The authors have declared that no conflict of interest exists.

Figures

**Fig. 1**
Passing-Bablok regression analysis (A–C) and Bland-Altman difference plots (D–F) on Architect, Cobas and Liaison. Passing-Bablok regression and Bland-Altman difference plots were performed from PCT measurements in 120 plasma samples between DiaSys PCT assay on Architect c and three BRAHMS-associated assays on Architect i, Liaison and Cobas. 95% confidence intervals (CI) are presented as dotted lines. Linear equations with Pearson's correlation coefficients (r) are presented in the respective figures. In difference plots, each normalized difference is plotted against the respective sample rank determined by the average of both respective measurements.

**Fig. 2**
Passing-Bablok regression analysis and Bland-Altman difference plots on Alinity i, Alinity c and Architect.
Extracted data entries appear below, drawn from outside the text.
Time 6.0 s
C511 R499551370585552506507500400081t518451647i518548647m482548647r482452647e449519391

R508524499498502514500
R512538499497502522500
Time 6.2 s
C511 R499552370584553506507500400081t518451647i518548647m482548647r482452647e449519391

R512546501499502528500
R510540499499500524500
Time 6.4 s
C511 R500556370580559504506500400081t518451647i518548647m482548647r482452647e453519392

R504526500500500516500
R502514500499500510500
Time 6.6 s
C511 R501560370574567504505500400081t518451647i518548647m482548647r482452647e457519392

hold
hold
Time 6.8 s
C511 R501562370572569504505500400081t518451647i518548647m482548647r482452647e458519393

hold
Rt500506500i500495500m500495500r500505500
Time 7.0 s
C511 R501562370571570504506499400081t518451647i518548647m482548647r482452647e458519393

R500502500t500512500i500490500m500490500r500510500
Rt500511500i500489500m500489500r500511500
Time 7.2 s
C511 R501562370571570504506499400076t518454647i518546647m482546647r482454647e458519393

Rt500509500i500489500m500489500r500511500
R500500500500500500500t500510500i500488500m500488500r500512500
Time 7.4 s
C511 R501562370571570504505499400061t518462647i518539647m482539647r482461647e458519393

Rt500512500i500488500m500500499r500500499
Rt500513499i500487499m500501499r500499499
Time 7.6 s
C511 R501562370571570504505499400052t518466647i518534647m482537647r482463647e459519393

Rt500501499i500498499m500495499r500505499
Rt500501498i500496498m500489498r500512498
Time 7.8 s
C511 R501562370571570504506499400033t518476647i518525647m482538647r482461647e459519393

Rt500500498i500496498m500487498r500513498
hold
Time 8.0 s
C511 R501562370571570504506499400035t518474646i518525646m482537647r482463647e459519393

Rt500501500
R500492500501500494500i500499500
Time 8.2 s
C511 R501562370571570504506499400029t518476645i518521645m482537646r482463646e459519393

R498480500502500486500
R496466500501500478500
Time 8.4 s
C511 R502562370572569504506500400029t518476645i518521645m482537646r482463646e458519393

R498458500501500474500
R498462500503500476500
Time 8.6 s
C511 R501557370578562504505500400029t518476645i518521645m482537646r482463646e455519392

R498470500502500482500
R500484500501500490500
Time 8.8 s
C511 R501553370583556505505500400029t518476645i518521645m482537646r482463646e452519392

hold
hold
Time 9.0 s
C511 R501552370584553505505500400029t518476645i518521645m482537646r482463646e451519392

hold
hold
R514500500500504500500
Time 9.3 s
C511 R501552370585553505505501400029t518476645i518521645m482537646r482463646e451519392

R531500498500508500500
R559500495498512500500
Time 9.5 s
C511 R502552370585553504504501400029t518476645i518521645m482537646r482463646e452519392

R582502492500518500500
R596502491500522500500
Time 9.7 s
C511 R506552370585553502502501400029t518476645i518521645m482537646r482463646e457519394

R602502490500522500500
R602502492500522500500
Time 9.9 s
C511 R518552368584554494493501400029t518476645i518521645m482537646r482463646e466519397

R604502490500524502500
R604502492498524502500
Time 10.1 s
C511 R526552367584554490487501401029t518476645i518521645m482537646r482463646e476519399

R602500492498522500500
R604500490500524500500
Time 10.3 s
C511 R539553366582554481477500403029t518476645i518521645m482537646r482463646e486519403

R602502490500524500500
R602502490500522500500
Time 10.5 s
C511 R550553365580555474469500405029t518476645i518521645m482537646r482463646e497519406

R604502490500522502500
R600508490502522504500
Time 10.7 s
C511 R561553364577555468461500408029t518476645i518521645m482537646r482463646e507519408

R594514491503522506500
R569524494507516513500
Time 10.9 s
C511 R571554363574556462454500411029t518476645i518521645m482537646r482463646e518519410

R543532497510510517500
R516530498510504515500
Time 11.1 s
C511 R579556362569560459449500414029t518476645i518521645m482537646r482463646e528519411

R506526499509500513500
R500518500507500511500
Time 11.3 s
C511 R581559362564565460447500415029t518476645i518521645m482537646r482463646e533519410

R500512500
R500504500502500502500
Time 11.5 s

Passing-Bablok regression and Bland-Altman difference plots were performed from PCT measurements in 120 plasma samples between DiaSys PCT assay on Architect c and Alinity c and two Abbott BRAHMS-associated assays on Architect i and Alinity i. 95% confidence intervals (CI) are presented as dotted lines. Linear equations with Pearson's correlation coefficients (r) are presented in the respective figures. In difference plots, each normalized difference is plotted against the respective sample rank determined by the average of both respective measurements.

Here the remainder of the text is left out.